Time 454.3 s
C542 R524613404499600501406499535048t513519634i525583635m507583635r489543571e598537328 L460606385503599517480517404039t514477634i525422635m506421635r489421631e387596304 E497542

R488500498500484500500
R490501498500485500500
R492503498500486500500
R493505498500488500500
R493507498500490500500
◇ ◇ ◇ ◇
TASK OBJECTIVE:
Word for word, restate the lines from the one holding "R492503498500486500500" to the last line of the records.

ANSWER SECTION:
R492503498500486500500
R493505498500488500500
R493507498500490500500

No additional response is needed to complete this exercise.